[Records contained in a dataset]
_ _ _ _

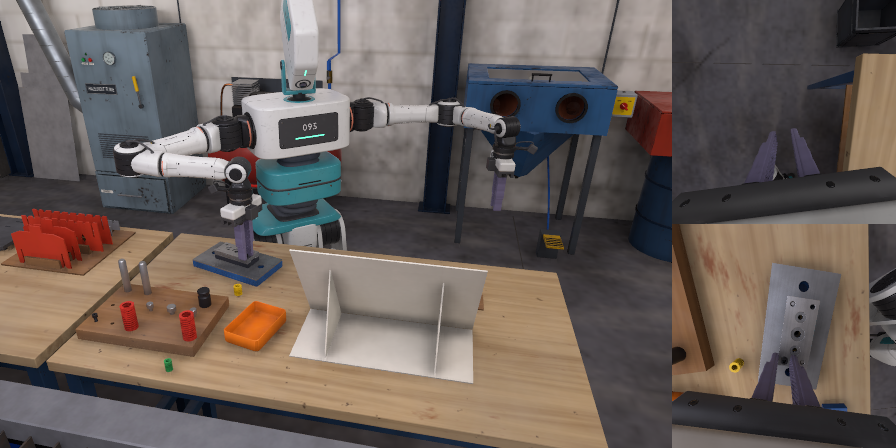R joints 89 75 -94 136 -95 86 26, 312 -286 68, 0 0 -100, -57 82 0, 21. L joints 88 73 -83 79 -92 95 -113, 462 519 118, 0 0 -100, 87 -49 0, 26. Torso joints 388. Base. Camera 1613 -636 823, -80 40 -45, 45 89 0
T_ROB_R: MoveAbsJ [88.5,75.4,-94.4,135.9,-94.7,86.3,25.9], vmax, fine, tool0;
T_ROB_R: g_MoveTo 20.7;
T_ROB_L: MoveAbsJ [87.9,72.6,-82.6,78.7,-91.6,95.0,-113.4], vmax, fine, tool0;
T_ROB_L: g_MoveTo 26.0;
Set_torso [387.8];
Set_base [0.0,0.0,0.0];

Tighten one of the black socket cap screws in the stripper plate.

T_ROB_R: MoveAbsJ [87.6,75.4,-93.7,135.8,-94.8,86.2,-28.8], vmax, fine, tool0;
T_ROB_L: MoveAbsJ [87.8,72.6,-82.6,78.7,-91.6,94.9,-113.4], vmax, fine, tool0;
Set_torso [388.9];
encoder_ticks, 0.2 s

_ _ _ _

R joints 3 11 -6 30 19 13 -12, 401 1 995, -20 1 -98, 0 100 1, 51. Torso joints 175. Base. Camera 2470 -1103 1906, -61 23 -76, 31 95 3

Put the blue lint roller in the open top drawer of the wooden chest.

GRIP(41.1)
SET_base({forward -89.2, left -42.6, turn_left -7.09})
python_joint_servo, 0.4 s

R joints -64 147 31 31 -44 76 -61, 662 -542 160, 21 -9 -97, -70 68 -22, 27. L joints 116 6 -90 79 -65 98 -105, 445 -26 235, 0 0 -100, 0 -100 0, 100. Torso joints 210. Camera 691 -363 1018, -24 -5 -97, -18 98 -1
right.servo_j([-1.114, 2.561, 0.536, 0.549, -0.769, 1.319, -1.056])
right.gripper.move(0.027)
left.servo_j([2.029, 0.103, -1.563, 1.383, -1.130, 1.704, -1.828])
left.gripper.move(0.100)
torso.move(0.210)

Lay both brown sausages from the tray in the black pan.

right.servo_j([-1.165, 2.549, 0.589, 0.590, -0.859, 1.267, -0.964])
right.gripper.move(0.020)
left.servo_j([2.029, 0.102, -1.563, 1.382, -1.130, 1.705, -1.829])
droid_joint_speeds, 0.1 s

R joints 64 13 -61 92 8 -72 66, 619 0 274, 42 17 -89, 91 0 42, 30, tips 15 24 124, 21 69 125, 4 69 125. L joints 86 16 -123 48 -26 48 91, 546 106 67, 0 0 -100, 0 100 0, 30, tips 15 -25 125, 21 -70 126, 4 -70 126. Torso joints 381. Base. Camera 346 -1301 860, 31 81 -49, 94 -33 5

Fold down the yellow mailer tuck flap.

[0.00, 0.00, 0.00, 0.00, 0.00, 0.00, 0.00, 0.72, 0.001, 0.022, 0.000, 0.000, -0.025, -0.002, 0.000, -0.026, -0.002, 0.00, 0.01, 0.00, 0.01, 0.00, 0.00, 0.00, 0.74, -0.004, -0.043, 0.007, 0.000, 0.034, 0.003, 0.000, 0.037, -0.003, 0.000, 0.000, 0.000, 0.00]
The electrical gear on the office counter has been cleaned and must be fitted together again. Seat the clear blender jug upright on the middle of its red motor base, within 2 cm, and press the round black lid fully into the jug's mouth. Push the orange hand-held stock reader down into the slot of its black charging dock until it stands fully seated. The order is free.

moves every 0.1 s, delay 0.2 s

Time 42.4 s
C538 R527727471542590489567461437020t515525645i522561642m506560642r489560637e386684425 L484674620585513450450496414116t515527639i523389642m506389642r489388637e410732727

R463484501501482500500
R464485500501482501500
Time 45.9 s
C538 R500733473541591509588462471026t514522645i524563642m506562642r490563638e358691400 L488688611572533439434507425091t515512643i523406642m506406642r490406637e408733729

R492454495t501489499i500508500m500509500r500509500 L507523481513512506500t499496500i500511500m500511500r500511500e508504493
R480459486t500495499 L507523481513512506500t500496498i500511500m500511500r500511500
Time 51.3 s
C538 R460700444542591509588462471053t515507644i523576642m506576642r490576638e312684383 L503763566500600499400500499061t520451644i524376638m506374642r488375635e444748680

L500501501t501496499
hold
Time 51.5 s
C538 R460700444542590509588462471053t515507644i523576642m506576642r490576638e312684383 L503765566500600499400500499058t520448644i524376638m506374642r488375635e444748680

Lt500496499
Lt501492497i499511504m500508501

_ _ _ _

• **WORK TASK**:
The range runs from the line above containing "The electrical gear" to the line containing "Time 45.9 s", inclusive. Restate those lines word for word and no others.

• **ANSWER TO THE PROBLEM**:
The electrical gear on the office counter has been cleaned and must be fitted together again. Seat the clear blender jug upright on the middle of its red motor base, within 2 cm, and press the round black lid fully into the jug's mouth. Push the orange hand-held stock reader down into the slot of its black charging dock until it stands fully seated. The order is free.

moves every 0.1 s, delay 0.2 s

Time 42.4 s
C538 R527727471542590489567461437020t515525645i522561642m506560642r489560637e386684425 L484674620585513450450496414116t515527639i523389642m506389642r489388637e410732727

R463484501501482500500
R464485500501482501500
Time 45.9 s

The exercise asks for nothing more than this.